Pick up a smartphone today and you’ll have at your fingertips a snapshot of your own activity: steps taken, sleep logged, calories burned, maybe even your heart rate. Now imagine that data and more is not just on your smartphone but also blasted onto a big screen in your spin class, complete with how hard you’re working and how that compares with the guy next to you.
Call it a natural outgrowth of our obsession with data or call it insane, but it’s showing up in various forms in boutique fitness chains and at high-end gyms across the country: where people’s efforts are cataloged, charted and then emailed in bites of information perfect for sharing on social media. Indeed, these gyms are using people’s own analytics—their performance—as a way to motivate (or guilt) them into working out more or working out harder, or both.
Equinox gyms, for instance, recently launched new versions of its cycling class the Pursuit, which hooks up riders with “in-studio gaming and data visualization.” Bikes are synced to a screen that takes up nearly an entire wall of the studio upon which riders can see how fast they’re going, how far they’ve ridden and how they’re doing in relation to their classmates.
The stadium cycling chain Flywheel, meanwhile, syncs gymgoers up to leader boards. They can compete with riders in the same studio as them or compare their results with riders in other locations around the country—or the world. Throughout the classes, the names of the top 10 women and men in the class will flash on the screen. Flywheel also lets you track your progress: your total miles, your average speed, your calories burned and, yes, how you compare to everyone else.
Equinox’s app has similar offerings, letting members track their own data in order to share it with trainers. (The app, of course, makes it easy to share your data with the entire world on Facebook, too.)
Other chains are looking to harness health analytics to motivate members. Fitness centers like Orange Theory Fitness, which has classes around the world, and Full Psycle in Chicago, both use heart rate monitors to encourage their gymgoers to hit different heart-rate zones as a way to increase their calorie burn.
This next step in the gameification of fitness already has some people hooked—but some worry it could have some unintended negative effects on others. That’s because it’s not just about collecting tech specs. It’s about competition—in public.
A Competitive Advantage?
Flywheel’s CEO Ed Kinnaly says this trend taps into two different motivating factors: winning against others and beating one’s own record. There can be another element at play, too. With Equinox’s the Pursuit, for instance, it’s not just you versus you, or you versus the person one bike over. Since people are also put on teams, it means their performance affects not only their own success but also that of their teammates.
“Suddenly you’re responsible for someone else,” says Jeffrey Scott, a personal trainer and Equinox fitness manager, who created the Pursuit. “People don’t tend to work less if they know someone else is counting on them.”
The logic behind this is well established. Research suggests that when you think people are evaluating you based on how well you exercise, you work harder. Plenty of other research demonstrates that human behavior changes—usually for the better—when there are other people around to see what you’re doing or when people are counting on you.

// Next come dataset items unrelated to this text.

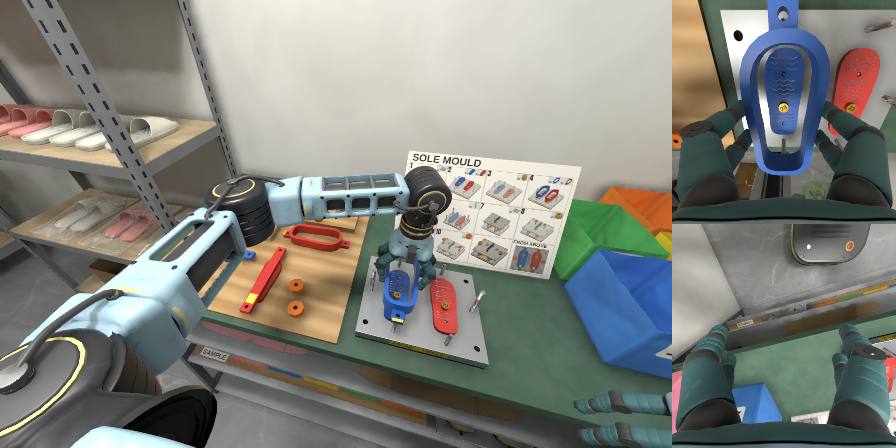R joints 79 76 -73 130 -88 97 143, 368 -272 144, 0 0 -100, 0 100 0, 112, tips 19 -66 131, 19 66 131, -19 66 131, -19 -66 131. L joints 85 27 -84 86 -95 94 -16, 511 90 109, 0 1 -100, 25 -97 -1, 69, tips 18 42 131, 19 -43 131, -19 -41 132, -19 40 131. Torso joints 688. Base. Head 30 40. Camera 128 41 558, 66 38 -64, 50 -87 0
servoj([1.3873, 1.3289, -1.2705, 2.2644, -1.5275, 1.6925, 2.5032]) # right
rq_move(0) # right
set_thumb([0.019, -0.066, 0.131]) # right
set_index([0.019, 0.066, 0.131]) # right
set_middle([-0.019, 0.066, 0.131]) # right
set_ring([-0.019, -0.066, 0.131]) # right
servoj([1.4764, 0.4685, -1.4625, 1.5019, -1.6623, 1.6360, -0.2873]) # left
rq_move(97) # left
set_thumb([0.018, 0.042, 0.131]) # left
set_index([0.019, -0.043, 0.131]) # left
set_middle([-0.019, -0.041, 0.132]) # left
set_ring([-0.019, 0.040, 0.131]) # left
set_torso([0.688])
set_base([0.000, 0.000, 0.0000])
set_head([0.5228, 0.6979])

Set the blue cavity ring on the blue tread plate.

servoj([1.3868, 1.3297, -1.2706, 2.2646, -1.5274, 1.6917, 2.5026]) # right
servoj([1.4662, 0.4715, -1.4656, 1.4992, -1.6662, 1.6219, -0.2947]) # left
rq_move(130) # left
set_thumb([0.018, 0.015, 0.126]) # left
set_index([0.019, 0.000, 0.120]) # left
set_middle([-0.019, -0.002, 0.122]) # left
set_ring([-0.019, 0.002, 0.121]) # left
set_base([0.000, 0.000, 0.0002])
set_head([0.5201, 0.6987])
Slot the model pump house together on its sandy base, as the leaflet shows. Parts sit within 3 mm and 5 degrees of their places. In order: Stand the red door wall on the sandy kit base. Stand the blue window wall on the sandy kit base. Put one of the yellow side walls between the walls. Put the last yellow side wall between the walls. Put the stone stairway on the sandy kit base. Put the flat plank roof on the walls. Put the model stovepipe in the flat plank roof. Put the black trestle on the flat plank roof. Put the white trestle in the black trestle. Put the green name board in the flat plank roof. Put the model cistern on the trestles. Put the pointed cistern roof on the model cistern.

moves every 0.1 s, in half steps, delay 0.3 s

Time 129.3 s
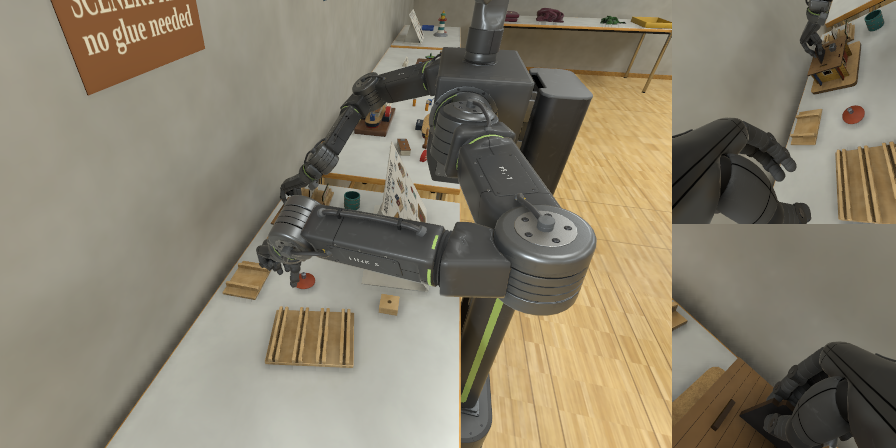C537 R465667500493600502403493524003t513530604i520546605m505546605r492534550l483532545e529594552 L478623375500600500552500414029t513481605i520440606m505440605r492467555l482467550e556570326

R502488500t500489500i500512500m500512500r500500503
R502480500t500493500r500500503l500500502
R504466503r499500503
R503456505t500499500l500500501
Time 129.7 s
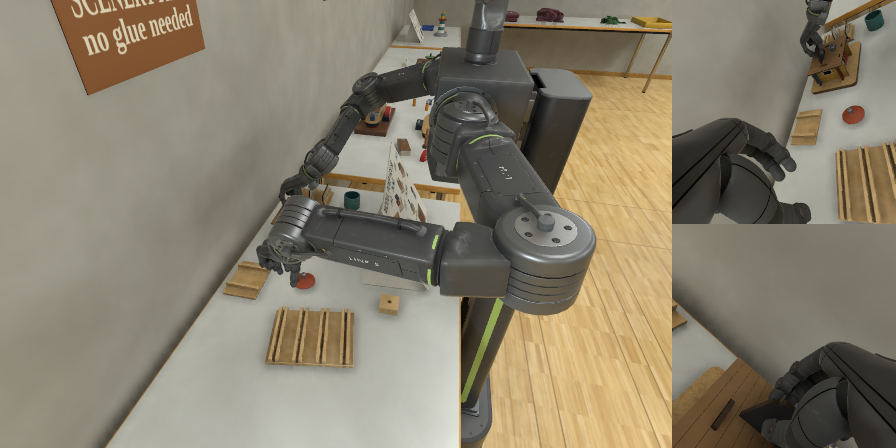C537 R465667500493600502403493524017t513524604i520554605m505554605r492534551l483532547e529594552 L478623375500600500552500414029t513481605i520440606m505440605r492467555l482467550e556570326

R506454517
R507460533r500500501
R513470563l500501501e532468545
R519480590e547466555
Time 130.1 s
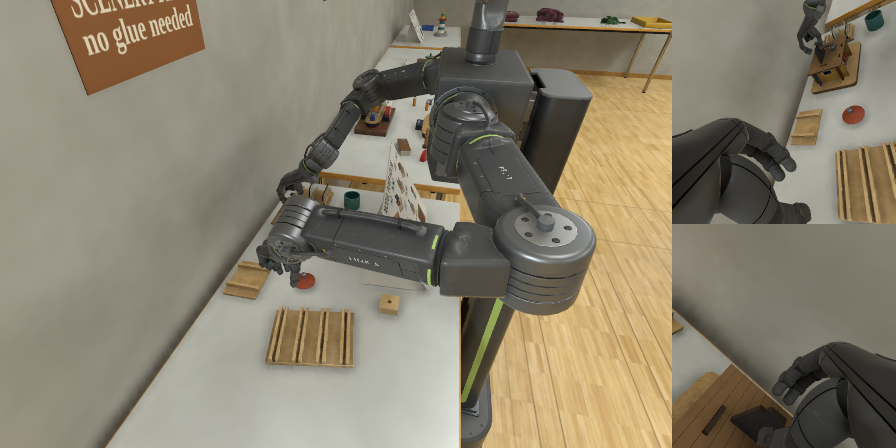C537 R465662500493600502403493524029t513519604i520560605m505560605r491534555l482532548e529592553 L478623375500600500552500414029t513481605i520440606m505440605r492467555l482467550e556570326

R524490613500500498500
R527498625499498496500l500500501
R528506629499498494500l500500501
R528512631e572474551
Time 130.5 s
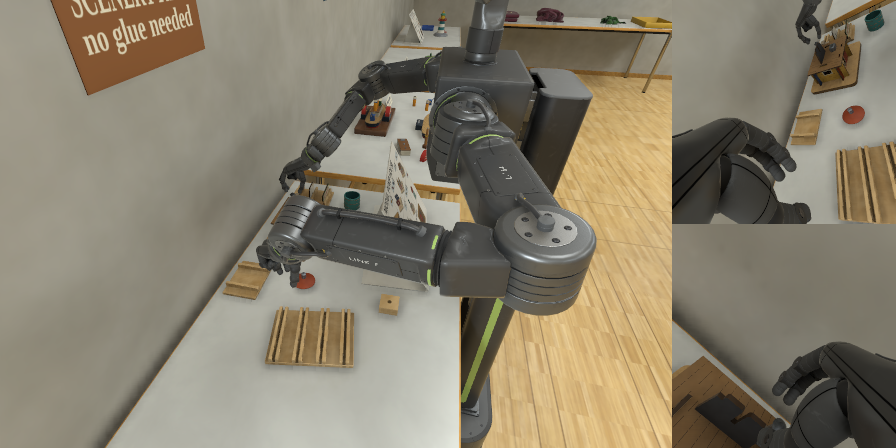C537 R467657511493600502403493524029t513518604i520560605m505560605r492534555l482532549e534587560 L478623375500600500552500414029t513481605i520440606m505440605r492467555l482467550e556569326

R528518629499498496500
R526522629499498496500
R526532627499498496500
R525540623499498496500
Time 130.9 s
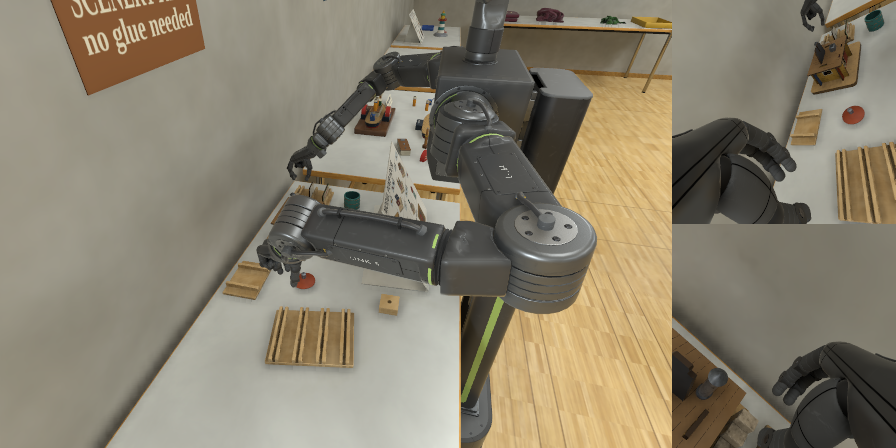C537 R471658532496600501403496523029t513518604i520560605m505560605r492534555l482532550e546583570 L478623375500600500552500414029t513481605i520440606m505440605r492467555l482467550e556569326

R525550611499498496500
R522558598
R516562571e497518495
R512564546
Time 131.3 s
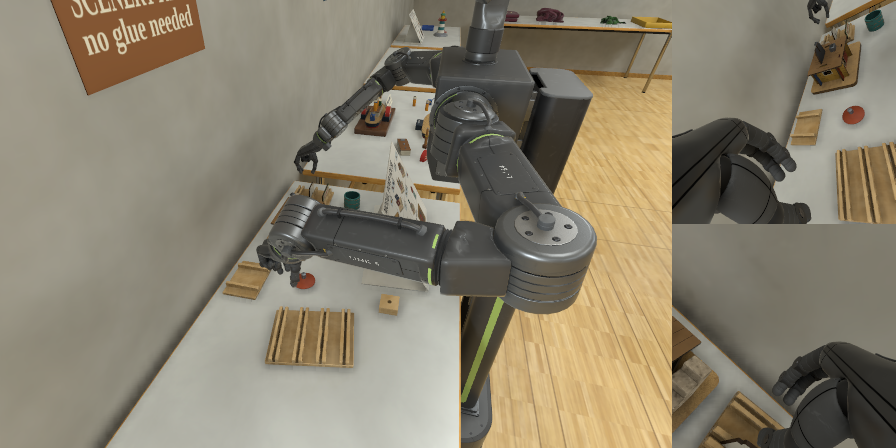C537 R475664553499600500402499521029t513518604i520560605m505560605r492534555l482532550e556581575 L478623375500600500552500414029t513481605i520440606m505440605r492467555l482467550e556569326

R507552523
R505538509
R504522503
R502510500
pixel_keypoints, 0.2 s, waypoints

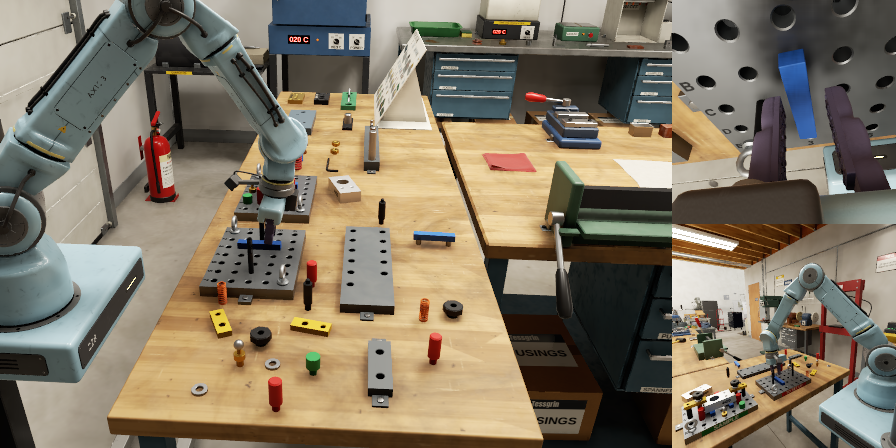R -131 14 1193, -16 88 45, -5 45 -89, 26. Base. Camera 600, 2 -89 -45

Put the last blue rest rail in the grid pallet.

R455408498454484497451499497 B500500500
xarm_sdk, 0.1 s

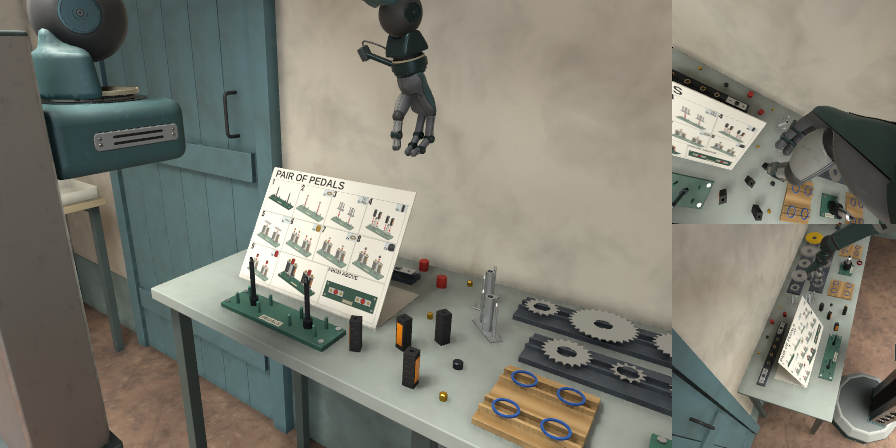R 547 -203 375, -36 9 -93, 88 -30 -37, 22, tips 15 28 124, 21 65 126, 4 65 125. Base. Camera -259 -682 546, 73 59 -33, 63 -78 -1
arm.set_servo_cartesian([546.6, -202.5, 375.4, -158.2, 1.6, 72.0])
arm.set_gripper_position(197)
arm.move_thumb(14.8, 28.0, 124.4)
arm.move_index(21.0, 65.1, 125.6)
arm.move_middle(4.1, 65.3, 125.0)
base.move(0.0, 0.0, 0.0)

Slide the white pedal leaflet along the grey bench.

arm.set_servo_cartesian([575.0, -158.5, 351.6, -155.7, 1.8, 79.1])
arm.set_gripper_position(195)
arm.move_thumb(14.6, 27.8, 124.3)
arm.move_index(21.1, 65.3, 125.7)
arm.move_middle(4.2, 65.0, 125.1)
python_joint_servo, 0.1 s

Add to the mix interaction (social media) and immediacy (data in real-time) and it becomes clearer why this is a fitness fad that could get some people hooked. “The idea is, if a workout is fun, you’ll subconsciously want to go back,” says Anthony Wall of the American Council on Exercise. “You won’t even know why you really like it,” he says.
“Videogame [designers] have really got a hold of the addictive nature of ‘If I get a little bit of positive reinforcement, it feeds my endorphins.’ To match it with exercise seems like a logical next step,” says Russell Medberry, a professor of exercise and sports sciences at Colby-Sawyer College.
Researchers are trying to get a handle on how the gameification of fitness—particularly those with virtual and videogame elements to them—affect people, but for now, the jury is out. The research just can’t keep up with the technology making this all possible.
So What’s the Downside?
One thing is clear: Competition isn’t for everyone. One study found that competition can increase motivation for highly competitive individuals, but that for those who are “lowly competitive,” this kind of experience can actually have a detrimental effect on the exercise experience. Other research found that competition has different impacts on different people, which “suggests that exergame designers should be cautious in using the element of competition to motivate people to exercise,” the study authors say.
Medberry says competition’s varying effect on people is an important thing to keep in mind, especially for people who are new to the gym or who are self conscious about their appearance.
“They’re thinking: all eyes are on me if I am making a mistake,” he says. That, in a nation of people who don’t exercise enough—two thirds of whom are overweight or obese—can cause trouble if it ever were to scale.
Competition can also impact self esteem and could backfire when it comes to motivation. Instead of feeling driven to work harder, one might feel like they’re not good enough. Competitive environments can be destructive for those with low confidence and could be harmful for teens, whose senses of self are still developing.
“Technology is like fire,” says Jonathan Fader, a sports psychologist. “You can use it to cook, but it can also burn your house down.” In other words, he says, these classes can, for some people, truly increase physical fitness. “But you have to be careful.”